Our main contribution to this strand of the literature is the introduction of a robust measure of occupation-specific earnings risk that does not rely on parametric assumptions for the error terms and yields consistent estimates for occupation-specific wage dispersion even if homoskedasticity and normality assumptions are violated. Moreover, the earnings risk measure we propose in the paper can even be estimated in the presence of censored wage information. This can be of great advantage in empirical work as administrative wage data are often top-coded. Importantly, Monte Carlo simulations show that our method for the estimation of wage dispersion is particularly effective compared to conventional approaches.

In our application, we find that individuals with greater stated willingness to take risks work in occupations with higher cross-sectional wage dispersion. After estimating risk profiles of occupations on the IABS data, we match them to individuals in the SOEP working in these occupations. The SOEP provides us with survey information on risk preferences and other individual and household characteristics. The IABS on the other hand offers great sample size, such that we are able to work with more precise occupation definitions than previous studies and reduce the effect of aggregation on variation.

The econometric approach we propose can be utilized in any setting where the researcher or analyst is interested in the dispersion of an outcome variable that is censored. An additional example is a demand planner who needs to balance the cost of being under- or oversupplied and therefore has to model the distribution of demand. Historical demand may only be observed censored because the number of units that can be sold is limited by the amount of inventory.

The organization of the paper is as follows. In Sect. 2, we briefly discuss QR and present our method for estimating dispersion in more detail. In addition, we describe a particularly useful estimation algorithm for censored data, the 3-step censored quantile regression (CQR) estimator by Chernozhukov and Hong (2002), which we use in our application on risk preferences and occupational sorting in Sect. 3. Section 4 concludes.

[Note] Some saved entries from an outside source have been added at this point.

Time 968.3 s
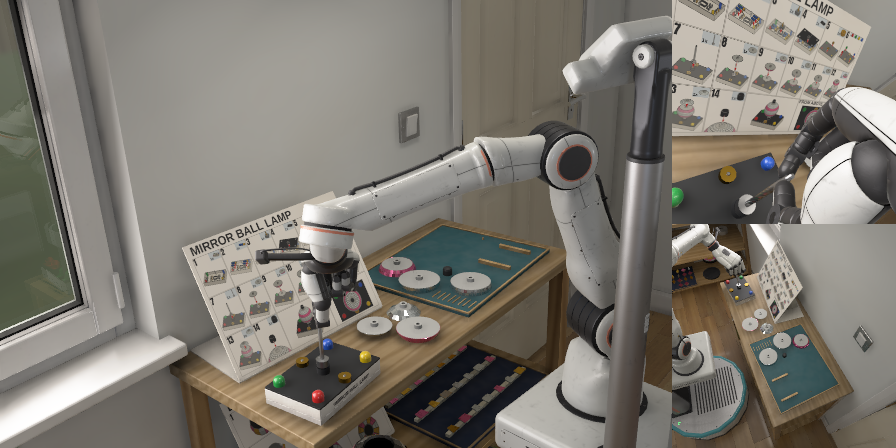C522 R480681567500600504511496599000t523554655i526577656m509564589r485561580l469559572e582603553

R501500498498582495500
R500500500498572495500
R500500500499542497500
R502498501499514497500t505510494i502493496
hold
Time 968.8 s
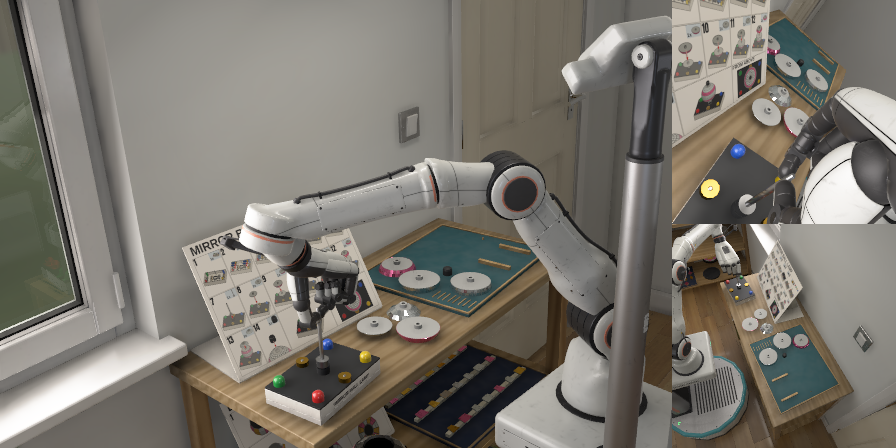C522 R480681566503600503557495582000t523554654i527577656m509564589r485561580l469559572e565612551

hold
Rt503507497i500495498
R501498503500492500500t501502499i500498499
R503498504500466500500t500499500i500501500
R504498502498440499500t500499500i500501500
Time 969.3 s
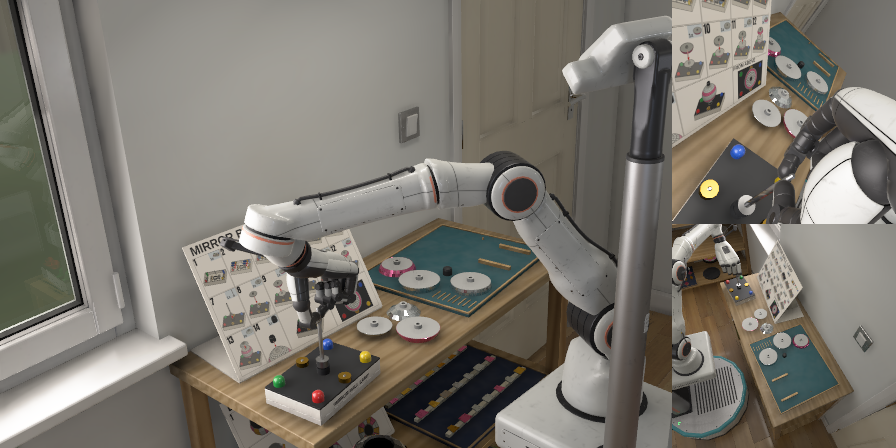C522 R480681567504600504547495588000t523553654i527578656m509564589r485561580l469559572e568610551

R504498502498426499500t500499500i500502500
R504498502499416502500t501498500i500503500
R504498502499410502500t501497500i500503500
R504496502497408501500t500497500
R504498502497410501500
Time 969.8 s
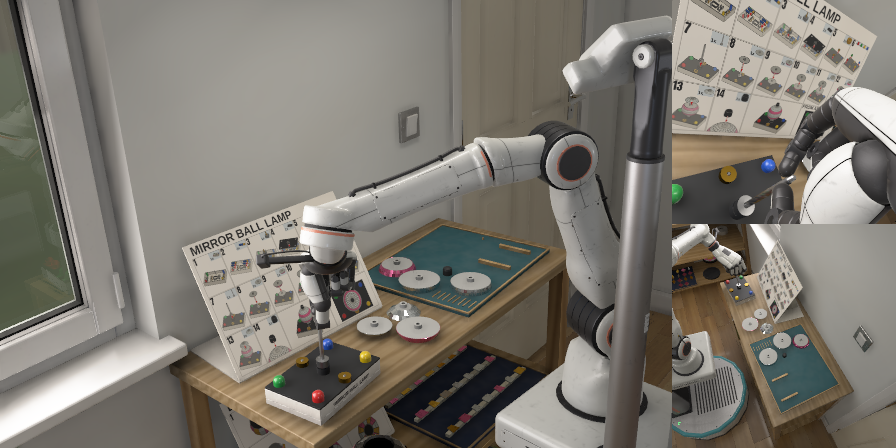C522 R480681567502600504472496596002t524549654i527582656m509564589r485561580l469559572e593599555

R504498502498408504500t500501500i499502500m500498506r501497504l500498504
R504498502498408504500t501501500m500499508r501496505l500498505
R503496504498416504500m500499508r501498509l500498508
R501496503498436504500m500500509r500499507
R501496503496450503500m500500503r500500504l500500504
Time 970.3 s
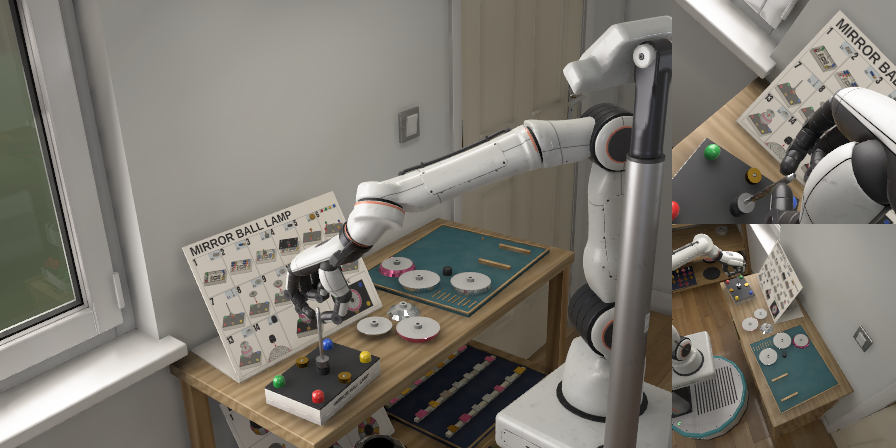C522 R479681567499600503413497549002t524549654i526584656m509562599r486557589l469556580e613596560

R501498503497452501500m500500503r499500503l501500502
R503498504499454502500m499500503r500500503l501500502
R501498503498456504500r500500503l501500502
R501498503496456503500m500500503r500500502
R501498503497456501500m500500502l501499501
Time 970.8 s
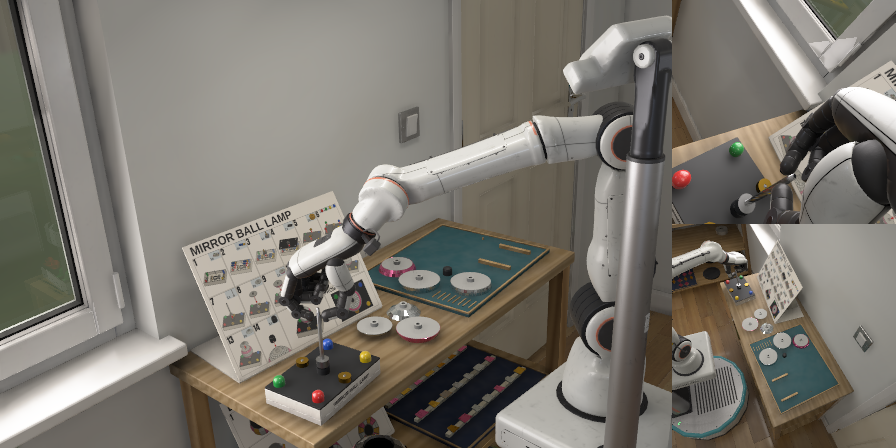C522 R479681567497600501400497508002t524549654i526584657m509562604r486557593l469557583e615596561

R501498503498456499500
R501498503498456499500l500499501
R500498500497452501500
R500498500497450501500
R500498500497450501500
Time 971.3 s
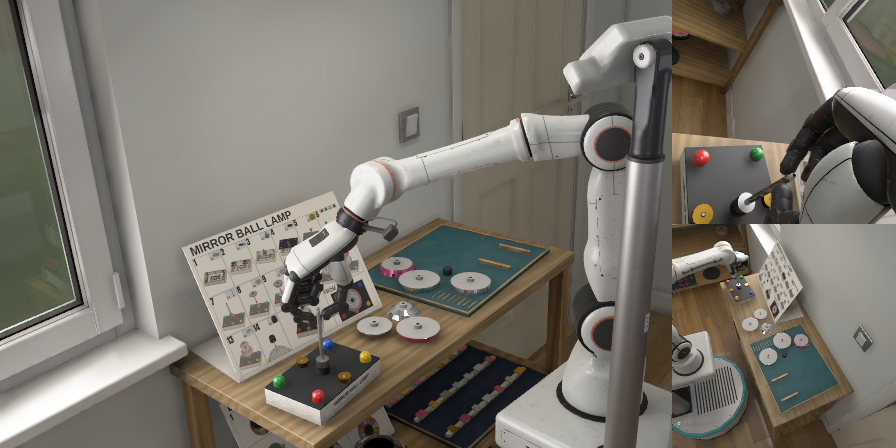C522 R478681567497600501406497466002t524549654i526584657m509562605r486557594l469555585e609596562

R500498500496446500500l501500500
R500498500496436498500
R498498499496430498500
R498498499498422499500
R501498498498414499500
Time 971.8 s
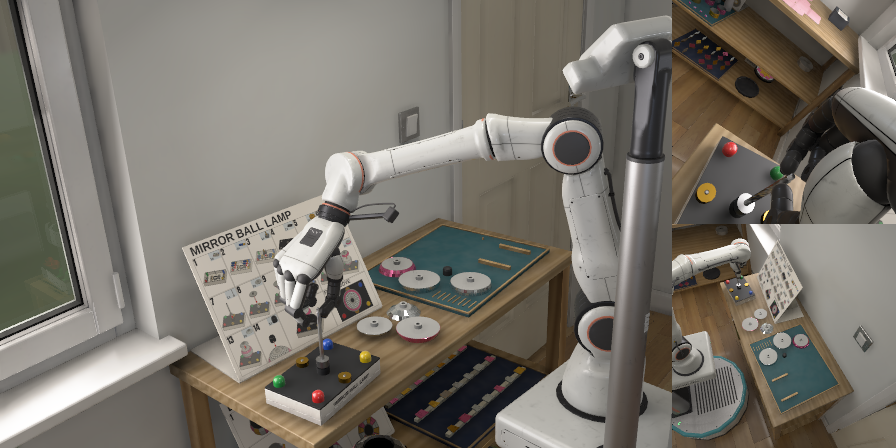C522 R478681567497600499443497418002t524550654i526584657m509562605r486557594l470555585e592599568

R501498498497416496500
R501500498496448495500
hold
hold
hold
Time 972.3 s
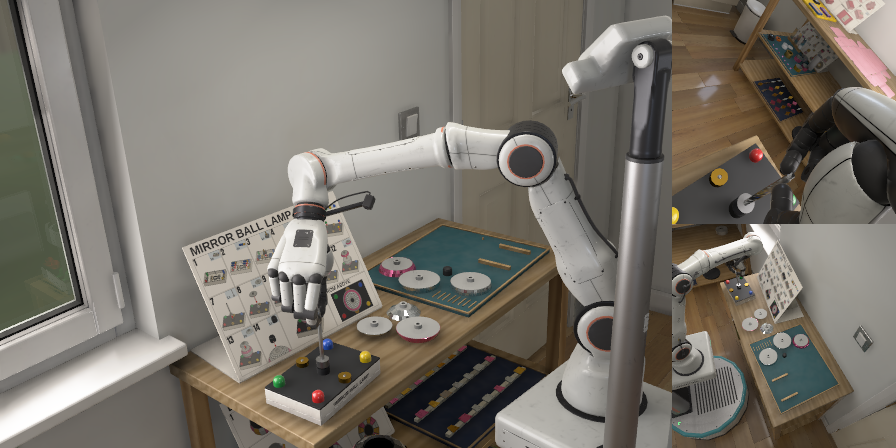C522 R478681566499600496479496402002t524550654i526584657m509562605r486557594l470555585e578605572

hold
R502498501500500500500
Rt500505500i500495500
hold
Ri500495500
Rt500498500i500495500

2 Estimation of Group-Level Dispersion

Our method for the estimation of dispersion is not based on residuals, but rather on the difference of coefficient estimates at particular quantiles. As such, it is in the spirit of the heteroskedasticity test of Koenker and Bassett (1982), which carries out a Wald test on the differences of coefficient estimates at different quantiles. Specifically, we first estimate the model by (C)QR at different quantiles, such as the 10th, 25th, 50th, 75th, and 90th percentile, including dummy variables for the groups which are to be compared. In our application, for instance, we include dummies for all occupations. We then consider the differences of the coefficient estimates for these dummies at two particular quantiles, such as the 10th and 90th percentile (“10–90 spread”), and compare their values across occupations. Our approach is not only computationally simple, but it also controls for the dispersion effect of covariates, and thereby filters out the (possibly) heteroskedastic effect of, for example, education and tenure in our application.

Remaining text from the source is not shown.